The inside of the Cessna was as tight as a coffin. And less comfortable, I thought, trying to squeeze my long legs underneath the sharp console on the front passenger side. It didn’t help that Meyer cuffed my wrists before strapping me tightly into my seat with a lap belt and shoulder harness.

I stared at the bewildering array of complicated-looking gauges and buttons on the huge dashboard. But Meyer’s fingers moved across them with assurance. The propellers seemed to scream more loudly as he pushed forward one of six floor-mounted levers. Then he brought the one next to it up as well, and we started slowly moving.

We were making the turn onto the runway when we saw the fire truck – humongous, bright yellow, lights and siren blazing as it barreled down the middle of the runway to block our path. I recognized it as the Port Authority’s Aircraft Rescue and Firefighting Unit. What was their nickname again? Something and Hoses?

A blistering spray of automatic rifle fire suddenly bloomed from one of the truck’s side windows, and the tarmac in front of us exploded with puffs from the warning shots.

Holy crap! Guns and Hoses, that was it. Those guys were a crazy hybrid of firemen and cops who dealt with both plane crashes and hijackings.

Aim for the pilot! I mentally messaged them, scrunching down in my seat as far as I could.

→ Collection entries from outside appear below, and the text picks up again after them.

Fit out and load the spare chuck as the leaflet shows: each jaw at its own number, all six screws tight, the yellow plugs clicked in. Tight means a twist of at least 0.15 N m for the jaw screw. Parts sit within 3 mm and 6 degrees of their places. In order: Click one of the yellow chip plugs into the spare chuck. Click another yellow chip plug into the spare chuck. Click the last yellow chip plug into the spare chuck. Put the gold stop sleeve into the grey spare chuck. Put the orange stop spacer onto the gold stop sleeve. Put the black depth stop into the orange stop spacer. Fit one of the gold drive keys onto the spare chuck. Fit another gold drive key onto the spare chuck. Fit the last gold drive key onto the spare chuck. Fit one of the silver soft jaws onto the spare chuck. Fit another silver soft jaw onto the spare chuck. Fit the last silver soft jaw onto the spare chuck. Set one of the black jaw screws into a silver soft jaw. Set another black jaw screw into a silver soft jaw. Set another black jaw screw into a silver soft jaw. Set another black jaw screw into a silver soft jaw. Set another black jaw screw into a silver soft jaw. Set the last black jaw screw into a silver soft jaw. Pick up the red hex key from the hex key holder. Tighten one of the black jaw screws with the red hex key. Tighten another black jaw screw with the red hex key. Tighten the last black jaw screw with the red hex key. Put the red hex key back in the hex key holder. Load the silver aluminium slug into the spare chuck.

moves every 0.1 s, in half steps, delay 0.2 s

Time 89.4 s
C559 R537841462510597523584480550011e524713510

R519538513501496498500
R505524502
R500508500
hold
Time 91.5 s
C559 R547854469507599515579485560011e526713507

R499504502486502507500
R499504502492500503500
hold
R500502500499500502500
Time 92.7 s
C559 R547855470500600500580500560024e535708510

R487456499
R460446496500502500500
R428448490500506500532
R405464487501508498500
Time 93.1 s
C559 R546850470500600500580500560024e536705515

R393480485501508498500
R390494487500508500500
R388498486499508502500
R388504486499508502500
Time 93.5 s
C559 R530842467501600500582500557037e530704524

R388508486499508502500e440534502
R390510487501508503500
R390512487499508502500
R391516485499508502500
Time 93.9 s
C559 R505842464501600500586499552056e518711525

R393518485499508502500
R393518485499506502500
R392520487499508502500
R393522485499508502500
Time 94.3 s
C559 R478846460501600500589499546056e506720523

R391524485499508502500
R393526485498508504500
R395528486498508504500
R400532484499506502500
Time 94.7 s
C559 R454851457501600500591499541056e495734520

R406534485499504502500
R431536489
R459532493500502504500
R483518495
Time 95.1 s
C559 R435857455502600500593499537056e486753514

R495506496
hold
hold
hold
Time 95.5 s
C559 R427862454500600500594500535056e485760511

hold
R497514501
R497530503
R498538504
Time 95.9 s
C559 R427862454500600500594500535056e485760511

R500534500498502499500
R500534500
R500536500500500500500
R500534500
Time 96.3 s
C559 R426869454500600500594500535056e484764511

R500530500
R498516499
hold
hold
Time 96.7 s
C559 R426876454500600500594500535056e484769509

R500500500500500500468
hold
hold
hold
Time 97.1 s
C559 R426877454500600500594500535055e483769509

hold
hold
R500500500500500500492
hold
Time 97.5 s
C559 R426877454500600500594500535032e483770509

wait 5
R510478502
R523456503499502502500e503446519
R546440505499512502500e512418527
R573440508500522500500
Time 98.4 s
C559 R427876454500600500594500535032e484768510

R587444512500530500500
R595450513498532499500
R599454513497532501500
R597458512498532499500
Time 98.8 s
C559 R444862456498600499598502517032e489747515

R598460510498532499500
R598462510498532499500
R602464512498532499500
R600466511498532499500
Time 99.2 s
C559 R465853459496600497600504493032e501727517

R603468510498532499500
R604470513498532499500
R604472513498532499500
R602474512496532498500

Although at this point, I was willing to get shot if it meant finally stopping Meyer.

He did something with the foot pedals, and we made a quick U-turn back onto the taxiway. Then he jammed the throttle level up as far as it would go, and we were suddenly rocketing down the lane, dangerously close to the row of hangars.

My breath stopped when I saw the deicing truck that was parked squarely in our way. There was no chance we could miss it. At that speed, trying to turn the plane would have sent it into a violent, out-of-control spin.

Silently I said my last prayer as we raced forward to ram it broadside.